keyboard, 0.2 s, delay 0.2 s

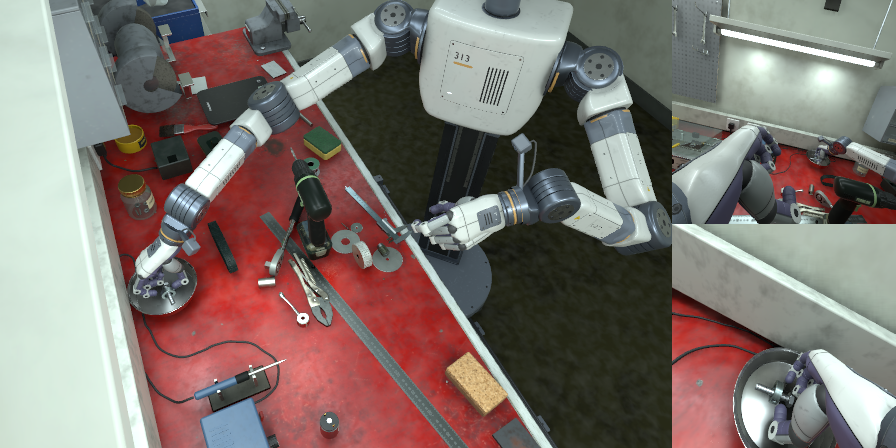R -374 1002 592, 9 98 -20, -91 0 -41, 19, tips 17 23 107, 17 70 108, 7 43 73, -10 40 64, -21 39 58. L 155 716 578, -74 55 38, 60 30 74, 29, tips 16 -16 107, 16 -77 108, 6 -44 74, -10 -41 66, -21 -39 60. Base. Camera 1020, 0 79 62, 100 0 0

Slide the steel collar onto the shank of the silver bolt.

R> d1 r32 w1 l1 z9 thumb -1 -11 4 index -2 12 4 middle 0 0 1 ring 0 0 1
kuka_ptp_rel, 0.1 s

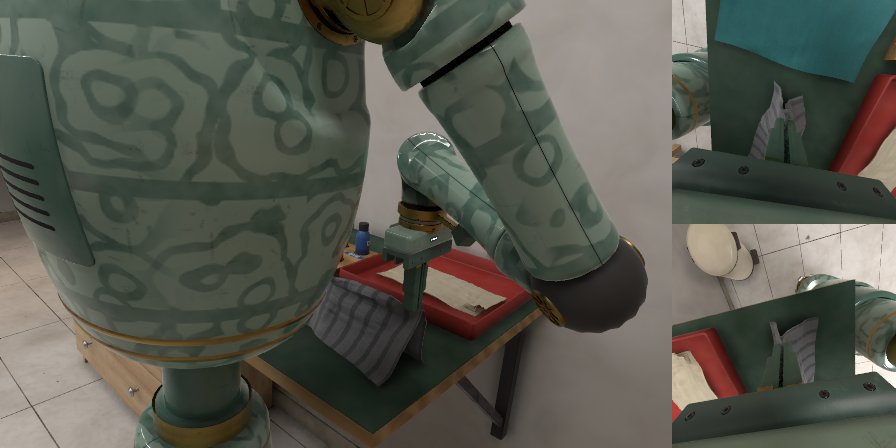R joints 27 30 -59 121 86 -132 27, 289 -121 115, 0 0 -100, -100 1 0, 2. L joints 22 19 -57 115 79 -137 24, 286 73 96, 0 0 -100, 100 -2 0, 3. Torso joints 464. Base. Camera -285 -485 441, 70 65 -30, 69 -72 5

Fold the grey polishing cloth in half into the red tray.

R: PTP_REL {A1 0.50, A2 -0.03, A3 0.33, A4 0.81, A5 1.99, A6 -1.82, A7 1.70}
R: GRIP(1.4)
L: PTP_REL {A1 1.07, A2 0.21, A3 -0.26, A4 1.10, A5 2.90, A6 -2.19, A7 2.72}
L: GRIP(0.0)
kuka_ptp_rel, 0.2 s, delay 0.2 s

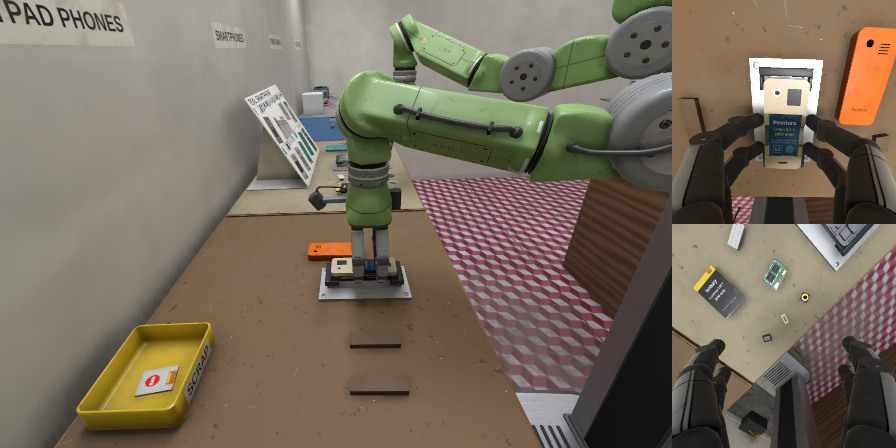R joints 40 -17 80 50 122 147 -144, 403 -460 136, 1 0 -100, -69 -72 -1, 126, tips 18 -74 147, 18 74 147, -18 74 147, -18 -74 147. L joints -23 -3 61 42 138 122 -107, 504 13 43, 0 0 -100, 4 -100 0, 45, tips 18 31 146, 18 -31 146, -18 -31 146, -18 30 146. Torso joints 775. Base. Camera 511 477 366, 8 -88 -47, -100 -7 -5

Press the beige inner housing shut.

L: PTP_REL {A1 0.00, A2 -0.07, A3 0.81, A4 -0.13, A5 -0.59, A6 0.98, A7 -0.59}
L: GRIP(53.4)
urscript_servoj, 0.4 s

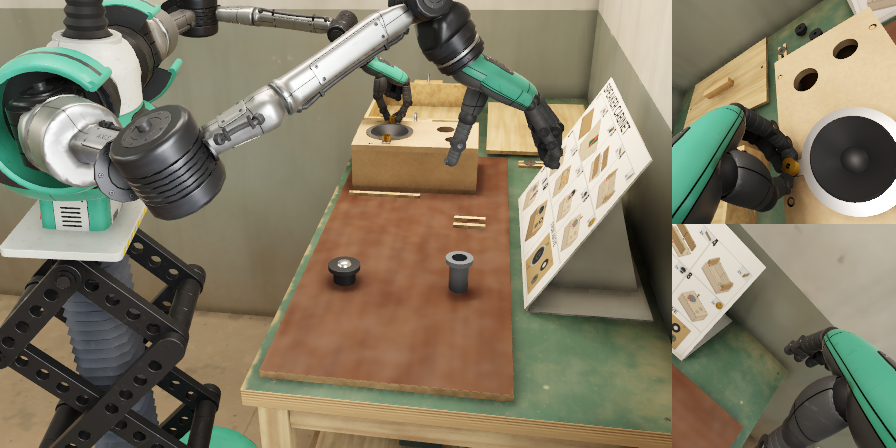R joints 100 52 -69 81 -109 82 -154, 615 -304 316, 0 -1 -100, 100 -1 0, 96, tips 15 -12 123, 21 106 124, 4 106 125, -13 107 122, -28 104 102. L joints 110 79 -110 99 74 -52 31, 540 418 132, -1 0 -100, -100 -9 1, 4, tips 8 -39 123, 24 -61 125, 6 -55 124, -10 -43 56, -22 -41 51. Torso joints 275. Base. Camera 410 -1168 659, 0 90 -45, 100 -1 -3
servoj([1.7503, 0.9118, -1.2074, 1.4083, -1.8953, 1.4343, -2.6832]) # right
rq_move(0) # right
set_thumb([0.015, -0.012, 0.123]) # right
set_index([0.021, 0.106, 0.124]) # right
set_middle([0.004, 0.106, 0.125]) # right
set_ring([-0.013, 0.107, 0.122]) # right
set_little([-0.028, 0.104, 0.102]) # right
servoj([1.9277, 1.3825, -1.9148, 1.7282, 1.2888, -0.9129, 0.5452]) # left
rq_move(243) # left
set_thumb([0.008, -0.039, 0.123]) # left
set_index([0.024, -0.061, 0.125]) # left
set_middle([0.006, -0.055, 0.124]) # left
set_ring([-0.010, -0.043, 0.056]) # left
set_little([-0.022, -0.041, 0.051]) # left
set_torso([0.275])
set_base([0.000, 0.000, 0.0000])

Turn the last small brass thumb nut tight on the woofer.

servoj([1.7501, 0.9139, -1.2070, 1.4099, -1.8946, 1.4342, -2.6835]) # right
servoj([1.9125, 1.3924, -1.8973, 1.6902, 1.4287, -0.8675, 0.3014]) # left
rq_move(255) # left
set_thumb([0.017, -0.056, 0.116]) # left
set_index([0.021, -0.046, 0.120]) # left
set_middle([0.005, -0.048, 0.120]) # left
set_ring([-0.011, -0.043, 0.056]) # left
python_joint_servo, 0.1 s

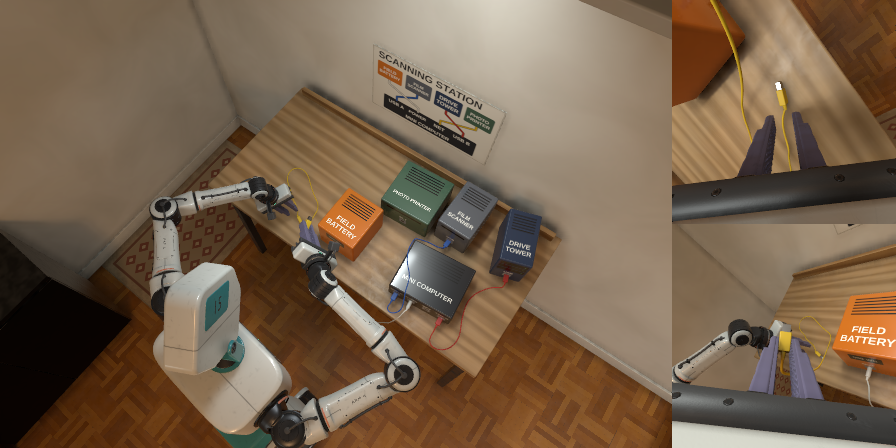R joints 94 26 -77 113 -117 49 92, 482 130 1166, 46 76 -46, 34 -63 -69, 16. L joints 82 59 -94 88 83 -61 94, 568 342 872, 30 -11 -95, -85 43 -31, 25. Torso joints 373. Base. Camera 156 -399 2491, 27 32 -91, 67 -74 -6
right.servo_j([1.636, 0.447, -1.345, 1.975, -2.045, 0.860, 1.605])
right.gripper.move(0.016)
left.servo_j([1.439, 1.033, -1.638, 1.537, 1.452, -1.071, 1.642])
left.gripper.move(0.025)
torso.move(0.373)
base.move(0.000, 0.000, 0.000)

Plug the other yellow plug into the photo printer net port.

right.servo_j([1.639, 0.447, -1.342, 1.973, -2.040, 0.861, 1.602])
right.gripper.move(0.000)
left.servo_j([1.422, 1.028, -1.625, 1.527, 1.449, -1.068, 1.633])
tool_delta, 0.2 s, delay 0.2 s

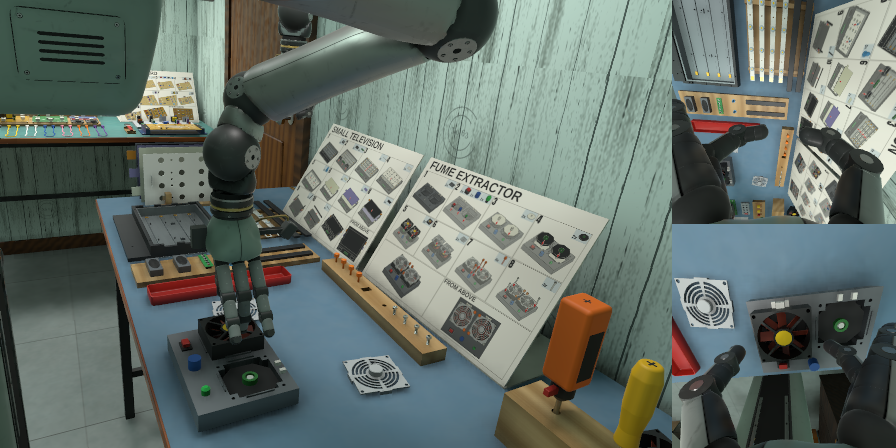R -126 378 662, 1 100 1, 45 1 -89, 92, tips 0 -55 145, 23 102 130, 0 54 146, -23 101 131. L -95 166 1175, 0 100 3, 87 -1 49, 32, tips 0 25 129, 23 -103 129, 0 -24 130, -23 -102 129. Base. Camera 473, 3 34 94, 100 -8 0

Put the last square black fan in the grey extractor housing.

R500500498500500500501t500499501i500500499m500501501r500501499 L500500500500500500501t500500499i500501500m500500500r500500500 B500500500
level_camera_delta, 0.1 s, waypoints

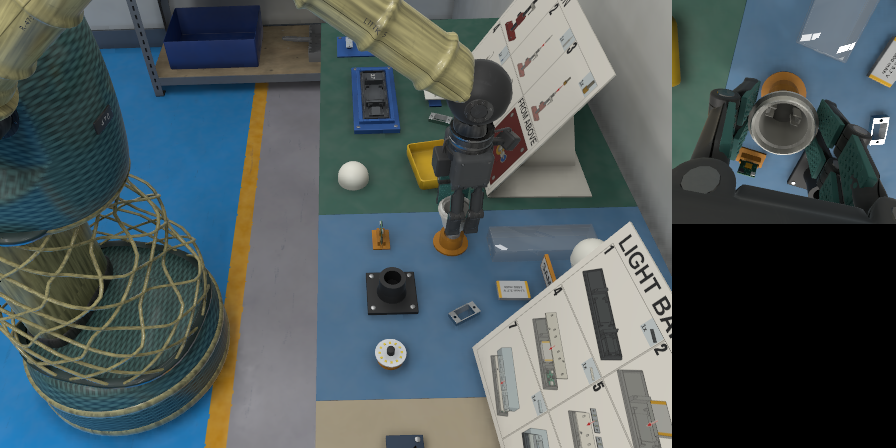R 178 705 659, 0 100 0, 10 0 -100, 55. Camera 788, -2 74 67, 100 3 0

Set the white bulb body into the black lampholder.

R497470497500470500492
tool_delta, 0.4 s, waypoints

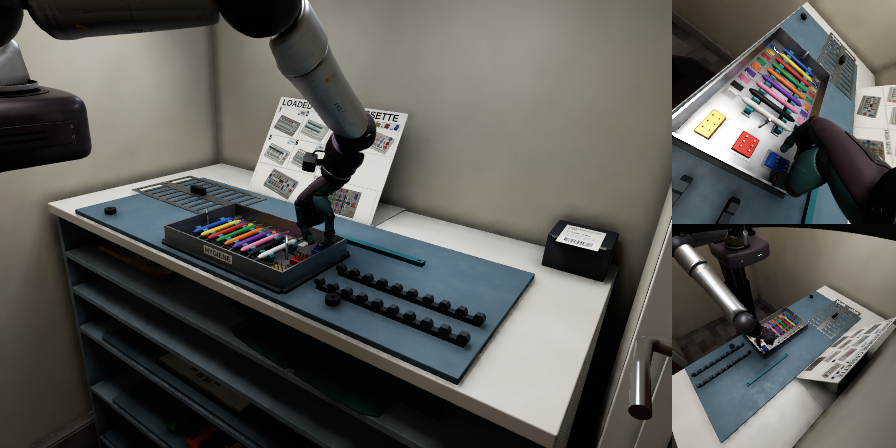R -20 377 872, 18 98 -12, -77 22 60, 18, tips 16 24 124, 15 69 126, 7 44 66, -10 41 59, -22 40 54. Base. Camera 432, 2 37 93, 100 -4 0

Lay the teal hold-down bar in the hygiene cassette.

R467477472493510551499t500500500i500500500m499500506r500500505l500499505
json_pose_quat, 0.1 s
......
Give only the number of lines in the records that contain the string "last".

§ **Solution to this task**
2